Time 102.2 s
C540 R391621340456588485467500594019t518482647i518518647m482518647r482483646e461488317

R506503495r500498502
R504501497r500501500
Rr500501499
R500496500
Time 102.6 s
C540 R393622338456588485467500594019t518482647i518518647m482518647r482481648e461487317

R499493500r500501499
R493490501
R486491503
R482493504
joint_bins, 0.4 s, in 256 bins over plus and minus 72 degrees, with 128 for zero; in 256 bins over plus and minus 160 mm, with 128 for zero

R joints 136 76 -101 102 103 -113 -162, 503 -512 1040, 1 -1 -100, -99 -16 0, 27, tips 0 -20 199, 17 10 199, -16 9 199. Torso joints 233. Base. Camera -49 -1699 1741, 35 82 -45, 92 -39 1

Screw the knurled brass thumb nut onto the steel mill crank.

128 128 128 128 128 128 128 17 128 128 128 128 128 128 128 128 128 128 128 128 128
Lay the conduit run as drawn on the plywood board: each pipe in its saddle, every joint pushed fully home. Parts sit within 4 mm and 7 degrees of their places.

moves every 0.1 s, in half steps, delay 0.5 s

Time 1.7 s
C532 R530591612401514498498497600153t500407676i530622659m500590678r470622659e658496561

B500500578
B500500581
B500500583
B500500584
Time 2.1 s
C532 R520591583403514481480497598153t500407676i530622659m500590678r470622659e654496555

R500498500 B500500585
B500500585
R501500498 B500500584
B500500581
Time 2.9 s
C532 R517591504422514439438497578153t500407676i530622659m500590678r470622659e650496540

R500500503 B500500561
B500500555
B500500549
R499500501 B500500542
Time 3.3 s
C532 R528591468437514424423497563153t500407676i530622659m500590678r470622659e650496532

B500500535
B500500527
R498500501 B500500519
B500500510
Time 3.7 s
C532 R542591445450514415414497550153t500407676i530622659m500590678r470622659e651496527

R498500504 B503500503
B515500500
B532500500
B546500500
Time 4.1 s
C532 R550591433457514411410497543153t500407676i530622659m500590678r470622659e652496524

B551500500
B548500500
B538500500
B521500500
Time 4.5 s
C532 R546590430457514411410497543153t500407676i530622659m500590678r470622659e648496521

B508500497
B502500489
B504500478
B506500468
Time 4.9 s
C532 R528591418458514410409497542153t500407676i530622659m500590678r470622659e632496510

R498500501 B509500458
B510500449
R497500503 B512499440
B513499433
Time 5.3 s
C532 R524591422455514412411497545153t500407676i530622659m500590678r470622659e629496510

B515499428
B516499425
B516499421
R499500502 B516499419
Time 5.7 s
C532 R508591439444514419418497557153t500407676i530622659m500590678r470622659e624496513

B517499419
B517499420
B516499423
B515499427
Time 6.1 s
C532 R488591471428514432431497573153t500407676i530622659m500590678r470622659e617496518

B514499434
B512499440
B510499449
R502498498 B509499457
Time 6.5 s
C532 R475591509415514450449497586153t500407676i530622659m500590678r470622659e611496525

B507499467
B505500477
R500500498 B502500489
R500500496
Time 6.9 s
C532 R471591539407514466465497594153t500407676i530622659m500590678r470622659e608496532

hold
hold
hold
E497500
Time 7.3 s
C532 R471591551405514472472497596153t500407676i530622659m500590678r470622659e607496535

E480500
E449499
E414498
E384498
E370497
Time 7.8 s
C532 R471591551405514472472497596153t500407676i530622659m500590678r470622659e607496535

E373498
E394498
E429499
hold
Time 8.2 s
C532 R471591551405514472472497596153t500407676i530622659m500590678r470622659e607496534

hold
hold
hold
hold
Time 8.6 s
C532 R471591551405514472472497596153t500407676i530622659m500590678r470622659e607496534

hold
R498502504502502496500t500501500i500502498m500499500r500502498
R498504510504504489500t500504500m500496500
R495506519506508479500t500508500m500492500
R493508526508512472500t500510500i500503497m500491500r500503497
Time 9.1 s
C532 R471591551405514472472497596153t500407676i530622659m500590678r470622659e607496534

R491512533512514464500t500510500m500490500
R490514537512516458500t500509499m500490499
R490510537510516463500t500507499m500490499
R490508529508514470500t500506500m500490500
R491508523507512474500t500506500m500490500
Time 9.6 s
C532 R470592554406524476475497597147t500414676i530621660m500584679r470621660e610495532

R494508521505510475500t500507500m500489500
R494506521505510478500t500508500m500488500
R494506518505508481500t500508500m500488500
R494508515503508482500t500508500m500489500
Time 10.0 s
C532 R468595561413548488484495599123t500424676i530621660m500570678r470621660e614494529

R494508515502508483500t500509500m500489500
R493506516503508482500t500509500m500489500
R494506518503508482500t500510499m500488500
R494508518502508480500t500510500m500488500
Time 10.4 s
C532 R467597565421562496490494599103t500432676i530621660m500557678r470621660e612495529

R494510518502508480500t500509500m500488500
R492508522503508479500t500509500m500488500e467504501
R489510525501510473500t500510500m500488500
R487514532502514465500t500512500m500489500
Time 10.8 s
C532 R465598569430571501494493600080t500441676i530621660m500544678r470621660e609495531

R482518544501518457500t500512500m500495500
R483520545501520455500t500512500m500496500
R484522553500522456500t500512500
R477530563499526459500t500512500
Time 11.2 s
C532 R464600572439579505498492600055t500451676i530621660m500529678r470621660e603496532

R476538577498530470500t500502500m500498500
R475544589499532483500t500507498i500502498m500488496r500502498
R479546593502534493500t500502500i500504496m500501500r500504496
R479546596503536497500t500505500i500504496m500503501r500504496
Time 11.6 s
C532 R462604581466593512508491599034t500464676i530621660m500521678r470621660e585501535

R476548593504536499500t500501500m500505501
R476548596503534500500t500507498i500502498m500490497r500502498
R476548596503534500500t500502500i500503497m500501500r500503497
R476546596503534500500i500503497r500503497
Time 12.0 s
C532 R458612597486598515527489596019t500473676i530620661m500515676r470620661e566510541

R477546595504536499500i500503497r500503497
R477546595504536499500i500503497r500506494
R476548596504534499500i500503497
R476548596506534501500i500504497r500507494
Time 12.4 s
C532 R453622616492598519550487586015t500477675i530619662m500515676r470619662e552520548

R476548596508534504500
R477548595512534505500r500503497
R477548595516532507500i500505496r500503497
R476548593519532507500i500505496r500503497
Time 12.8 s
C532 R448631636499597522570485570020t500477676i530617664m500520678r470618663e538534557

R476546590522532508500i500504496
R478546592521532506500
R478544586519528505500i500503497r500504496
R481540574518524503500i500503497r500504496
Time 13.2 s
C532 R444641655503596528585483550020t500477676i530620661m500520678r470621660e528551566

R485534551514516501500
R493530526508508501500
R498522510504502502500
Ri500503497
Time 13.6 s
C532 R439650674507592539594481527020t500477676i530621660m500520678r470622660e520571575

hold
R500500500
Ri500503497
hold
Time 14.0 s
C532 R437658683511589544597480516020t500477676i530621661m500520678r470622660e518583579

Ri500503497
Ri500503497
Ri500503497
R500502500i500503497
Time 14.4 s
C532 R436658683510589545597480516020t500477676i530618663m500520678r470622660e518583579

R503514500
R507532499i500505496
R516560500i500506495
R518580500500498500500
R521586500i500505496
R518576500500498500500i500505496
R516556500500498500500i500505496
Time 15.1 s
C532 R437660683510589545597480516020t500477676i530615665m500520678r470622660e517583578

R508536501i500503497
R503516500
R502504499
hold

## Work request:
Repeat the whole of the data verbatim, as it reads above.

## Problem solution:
Time 102.2 s
C540 R391621340456588485467500594019t518482647i518518647m482518647r482483646e461488317

R506503495r500498502
R504501497r500501500
Rr500501499
R500496500
Time 102.6 s
C540 R393622338456588485467500594019t518482647i518518647m482518647r482481648e461487317

R499493500r500501499
R493490501
R486491503
R482493504
joint_bins, 0.4 s, in 256 bins over plus and minus 72 degrees, with 128 for zero; in 256 bins over plus and minus 160 mm, with 128 for zero

R joints 136 76 -101 102 103 -113 -162, 503 -512 1040, 1 -1 -100, -99 -16 0, 27, tips 0 -20 199, 17 10 199, -16 9 199. Torso joints 233. Base. Camera -49 -1699 1741, 35 82 -45, 92 -39 1

Screw the knurled brass thumb nut onto the steel mill crank.

128 128 128 128 128 128 128 17 128 128 128 128 128 128 128 128 128 128 128 128 128
Lay the conduit run as drawn on the plywood board: each pipe in its saddle, every joint pushed fully home. Parts sit within 4 mm and 7 degrees of their places.

moves every 0.1 s, in half steps, delay 0.5 s

Time 1.7 s
C532 R530591612401514498498497600153t500407676i530622659m500590678r470622659e658496561

B500500578
B500500581
B500500583
B500500584
Time 2.1 s
C532 R520591583403514481480497598153t500407676i530622659m500590678r470622659e654496555

R500498500 B500500585
B500500585
R501500498 B500500584
B500500581
Time 2.9 s
C532 R517591504422514439438497578153t500407676i530622659m500590678r470622659e650496540

R500500503 B500500561
B500500555
B500500549
R499500501 B500500542
Time 3.3 s
C532 R528591468437514424423497563153t500407676i530622659m500590678r470622659e650496532

B500500535
B500500527
R498500501 B500500519
B500500510
Time 3.7 s
C532 R542591445450514415414497550153t500407676i530622659m500590678r470622659e651496527

R498500504 B503500503
B515500500
B532500500
B546500500
Time 4.1 s
C532 R550591433457514411410497543153t500407676i530622659m500590678r470622659e652496524

B551500500
B548500500
B538500500
B521500500
Time 4.5 s
C532 R546590430457514411410497543153t500407676i530622659m500590678r470622659e648496521

B508500497
B502500489
B504500478
B506500468
Time 4.9 s
C532 R528591418458514410409497542153t500407676i530622659m500590678r470622659e632496510

R498500501 B509500458
B510500449
R497500503 B512499440
B513499433
Time 5.3 s
C532 R524591422455514412411497545153t500407676i530622659m500590678r470622659e629496510

B515499428
B516499425
B516499421
R499500502 B516499419
Time 5.7 s
C532 R508591439444514419418497557153t500407676i530622659m500590678r470622659e624496513

B517499419
B517499420
B516499423
B515499427
Time 6.1 s
C532 R488591471428514432431497573153t500407676i530622659m500590678r470622659e617496518

B514499434
B512499440
B510499449
R502498498 B509499457
Time 6.5 s
C532 R475591509415514450449497586153t500407676i530622659m500590678r470622659e611496525

B507499467
B505500477
R500500498 B502500489
R500500496
Time 6.9 s
C532 R471591539407514466465497594153t500407676i530622659m500590678r470622659e608496532

hold
hold
hold
E497500
Time 7.3 s
C532 R471591551405514472472497596153t500407676i530622659m500590678r470622659e607496535

E480500
E449499
E414498
E384498
E370497
Time 7.8 s
C532 R471591551405514472472497596153t500407676i530622659m500590678r470622659e607496535

E373498
E394498
E429499
hold
Time 8.2 s
C532 R471591551405514472472497596153t500407676i530622659m500590678r470622659e607496534

hold
hold
hold
hold
Time 8.6 s
C532 R471591551405514472472497596153t500407676i530622659m500590678r470622659e607496534

hold
R498502504502502496500t500501500i500502498m500499500r500502498
R498504510504504489500t500504500m500496500
R495506519506508479500t500508500m500492500
R493508526508512472500t500510500i500503497m500491500r500503497
Time 9.1 s
C532 R471591551405514472472497596153t500407676i530622659m500590678r470622659e607496534

R491512533512514464500t500510500m500490500
R490514537512516458500t500509499m500490499
R490510537510516463500t500507499m500490499
R490508529508514470500t500506500m500490500
R491508523507512474500t500506500m500490500
Time 9.6 s
C532 R470592554406524476475497597147t500414676i530621660m500584679r470621660e610495532

R494508521505510475500t500507500m500489500
R494506521505510478500t500508500m500488500
R494506518505508481500t500508500m500488500
R494508515503508482500t500508500m500489500
Time 10.0 s
C532 R468595561413548488484495599123t500424676i530621660m500570678r470621660e614494529

R494508515502508483500t500509500m500489500
R493506516503508482500t500509500m500489500
R494506518503508482500t500510499m500488500
R494508518502508480500t500510500m500488500
Time 10.4 s
C532 R467597565421562496490494599103t500432676i530621660m500557678r470621660e612495529

R494510518502508480500t500509500m500488500
R492508522503508479500t500509500m500488500e467504501
R489510525501510473500t500510500m500488500
R487514532502514465500t500512500m500489500
Time 10.8 s
C532 R465598569430571501494493600080t500441676i530621660m500544678r470621660e609495531

R482518544501518457500t500512500m500495500
R483520545501520455500t500512500m500496500
R484522553500522456500t500512500
R477530563499526459500t500512500
Time 11.2 s
C532 R464600572439579505498492600055t500451676i530621660m500529678r470621660e603496532

R476538577498530470500t500502500m500498500
R475544589499532483500t500507498i500502498m500488496r500502498
R479546593502534493500t500502500i500504496m500501500r500504496
R479546596503536497500t500505500i500504496m500503501r500504496
Time 11.6 s
C532 R462604581466593512508491599034t500464676i530621660m500521678r470621660e585501535

R476548593504536499500t500501500m500505501
R476548596503534500500t500507498i500502498m500490497r500502498
R476548596503534500500t500502500i500503497m500501500r500503497
R476546596503534500500i500503497r500503497
Time 12.0 s
C532 R458612597486598515527489596019t500473676i530620661m500515676r470620661e566510541

R477546595504536499500i500503497r500503497
R477546595504536499500i500503497r500506494
R476548596504534499500i500503497
R476548596506534501500i500504497r500507494
Time 12.4 s
C532 R453622616492598519550487586015t500477675i530619662m500515676r470619662e552520548

R476548596508534504500
R477548595512534505500r500503497
R477548595516532507500i500505496r500503497
R476548593519532507500i500505496r500503497
Time 12.8 s
C532 R448631636499597522570485570020t500477676i530617664m500520678r470618663e538534557

R476546590522532508500i500504496
R478546592521532506500
R478544586519528505500i500503497r500504496
R481540574518524503500i500503497r500504496
Time 13.2 s
C532 R444641655503596528585483550020t500477676i530620661m500520678r470621660e528551566

R485534551514516501500
R493530526508508501500
R498522510504502502500
Ri500503497
Time 13.6 s
C532 R439650674507592539594481527020t500477676i530621660m500520678r470622660e520571575

hold
R500500500
Ri500503497
hold
Time 14.0 s
C532 R437658683511589544597480516020t500477676i530621661m500520678r470622660e518583579

Ri500503497
Ri500503497
Ri500503497
R500502500i500503497
Time 14.4 s
C532 R436658683510589545597480516020t500477676i530618663m500520678r470622660e518583579

R503514500
R507532499i500505496
R516560500i500506495
R518580500500498500500
R521586500i500505496
R518576500500498500500i500505496
R516556500500498500500i500505496
Time 15.1 s
C532 R437660683510589545597480516020t500477676i530615665m500520678r470622660e517583578

R508536501i500503497
R503516500
R502504499
hold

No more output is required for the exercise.